A village on a steep bank eroded almost symbolically by the river. The houses are also being worn away and the village is ever becoming more sparsely populated. The young leave, the old die, the cemetery across the river fills up, but no-one ever goes there to pay his or her respects. The old must take care of themselves but cannot manage without their own hard work. A flotilla of barges comes to transport the livestock from the pasture lands. Old women are at the oars. They are the ones who contemplate their lot in life, and the wretched state of their region.

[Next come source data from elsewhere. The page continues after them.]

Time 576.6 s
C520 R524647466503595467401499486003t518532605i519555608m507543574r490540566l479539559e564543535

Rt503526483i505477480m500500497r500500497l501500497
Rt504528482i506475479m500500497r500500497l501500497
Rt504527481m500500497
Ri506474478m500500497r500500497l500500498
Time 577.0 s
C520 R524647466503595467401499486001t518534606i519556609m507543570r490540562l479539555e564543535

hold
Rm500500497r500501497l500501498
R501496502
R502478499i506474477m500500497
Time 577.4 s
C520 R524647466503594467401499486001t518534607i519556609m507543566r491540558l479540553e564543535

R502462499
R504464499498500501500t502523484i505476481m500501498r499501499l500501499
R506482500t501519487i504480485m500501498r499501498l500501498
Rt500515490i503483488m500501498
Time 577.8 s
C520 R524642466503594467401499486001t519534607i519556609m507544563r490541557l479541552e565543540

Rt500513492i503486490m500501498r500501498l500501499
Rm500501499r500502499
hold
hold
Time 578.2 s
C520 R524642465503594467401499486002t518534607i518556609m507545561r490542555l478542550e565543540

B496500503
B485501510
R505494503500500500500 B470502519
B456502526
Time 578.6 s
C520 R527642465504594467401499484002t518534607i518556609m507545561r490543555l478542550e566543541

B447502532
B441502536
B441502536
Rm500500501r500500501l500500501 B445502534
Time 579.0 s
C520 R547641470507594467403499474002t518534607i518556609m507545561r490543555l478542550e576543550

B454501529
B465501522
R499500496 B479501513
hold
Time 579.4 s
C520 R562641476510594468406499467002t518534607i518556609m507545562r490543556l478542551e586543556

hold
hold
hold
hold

Not only has a foul Chernobyl wind blown through it, but other calamities trouble it as well: the waning of tradition and the collapse of a morality which once governed their small world teetering on the edge of civilisation. And, indeed, they themselves now have matured to the very edge of life. But part of the world’s order dictates that people fade while nature endures with its daily round of sunrise and sunset on the river, creating a rhythm by which their existence and sense of life’s beauty have been defined.

About the film

22 min / Black & white, 35 mm

Director Viktor Asljuk / Victor Asliuk / Screenplay Viktor Asljuk / Dir. of Photography Anatol Kazazajev / Anatol Kazazaev / Editor Viktor Asljuk / Producer Shenko / Production Belarusfilm

About the director

Viktor Asljuk / Victor Asliuk

Victor Asliuk graduated from the Belarus Academy of Arts in 1994. He has some fascinating titles to his name, such as Tears of the Prodigal Son, Forgotten Heavens (1996), Eternal Subject (1997), Good Evening, Garden, Garden (1998). In 2000 competed in the Documentary Film Competition at the 35th Karlovy Vary IFF with the film Andrew’s Stone.